The MiCAP software driver function “MiCAP_setClbbits” uses the same principle (read-modify-write-back frames) of the “XhwIcap_setClb_bits” function. The function reconfigures only a single TLUT for every function call.
4.3. MiCAP-Pro
The pro. version of the MiCAP overcomes the data transfer bottleneck between the Processor System (PS) region and the Programmable Logic (PL) region of the Zynq-SoC. The data transfer between the ICAP and the processor occurs via High Performance (HP) ports of the SoC. It uses a DMA controller for a high speed data transaction. The reconfiguration speed is improved by a factor ≈3. However, the improvement of reconfiguration speed comes at the cost of the FPGA resource that is ≈3 times higher than the HWICAP. The block diagram of the MiCAP-Pro is shown in Figure 5.
The MiCAP-Pro uses the same driver “MiCAP_setClbbits” that includes minor changes to use DMA related functions to transfer the data via HP ports of the Zynq-SoC.
The MiCAP-Pro is a more advanced controller than other reconfiguration controllers such as the ZyCAP [10] and the FaRM [11]. The ZyCAP does not support configuration read-back and the FaRM supports configuration read-back but the controller can be implemented only on the PLB bus.

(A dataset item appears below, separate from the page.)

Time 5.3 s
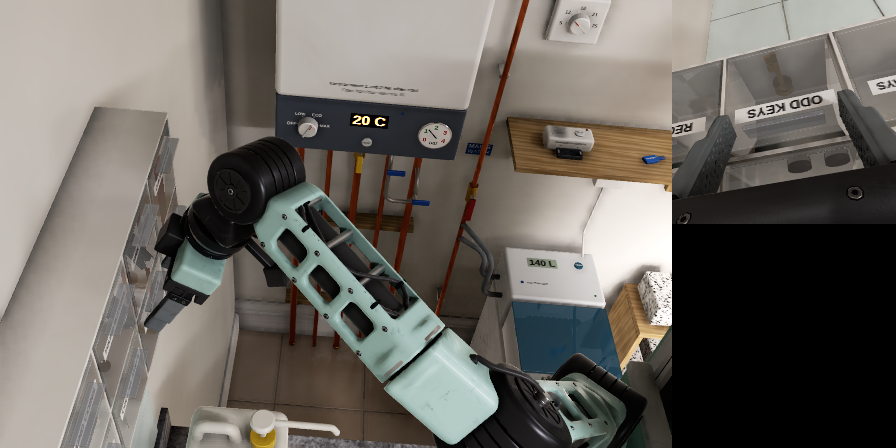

The MiCAP-Pro is capable of reading and writing the configuration frames compatible with the AXI bus.
5. Custom Reconfiguration Drivers
In this section, we propose two different principles to modify the reconfiguration drivers of the corresponding reconfiguration controllers. These modifications optimize the read activity during the micro-reconfiguration.
5.1. Type 1: Mutliread, Multimodify, and Multiwrite
The conventional drivers follow the read-modify-write-back principle to reconfigure every TLUT separately. In order to exploit the advantage of the existing frame structure that is imposed by the column based Xilinx FPGA architecture, we propose to modify truth table entries of multiple TLUTs within a single read activity. If multiple TLUTs of a parameterized design are placed in a single column then each of these TLUTs has a certain set of truth table entries that are located in the same frame. However, all 64 entries of a single TLUT are spread over 4 different frames. We have modified the reconfiguration process (into driver type 1) that takes place in 3 steps:(1)Read multiple frames: with the help of the frame address, four frames containing all the truth table entries of a column of TLUTs and LUTs are read from the configuration memory. If there are multiple TLUTs placed in a single column, the truth table values of multiple TLUTs are read with a single read activity.(2)Modify frames: before modification, the function locates the truth table bits of all the TLUTs that are present in the frame. The current truth table entries of these TLUTs are replaced with the specialized truth table bits, which are generated by the SCG. Thus multiple TLUTs are specialized in a single attempt.(3)Write-back frames: with the help of the same frame address, the modified or specialized truth table values are updated in all the TLUTs of the column by swapping in multiple frames into the configuration memory of the FPGA. This updates all the truth table entries of multiple TLUTs that are placed in a single column.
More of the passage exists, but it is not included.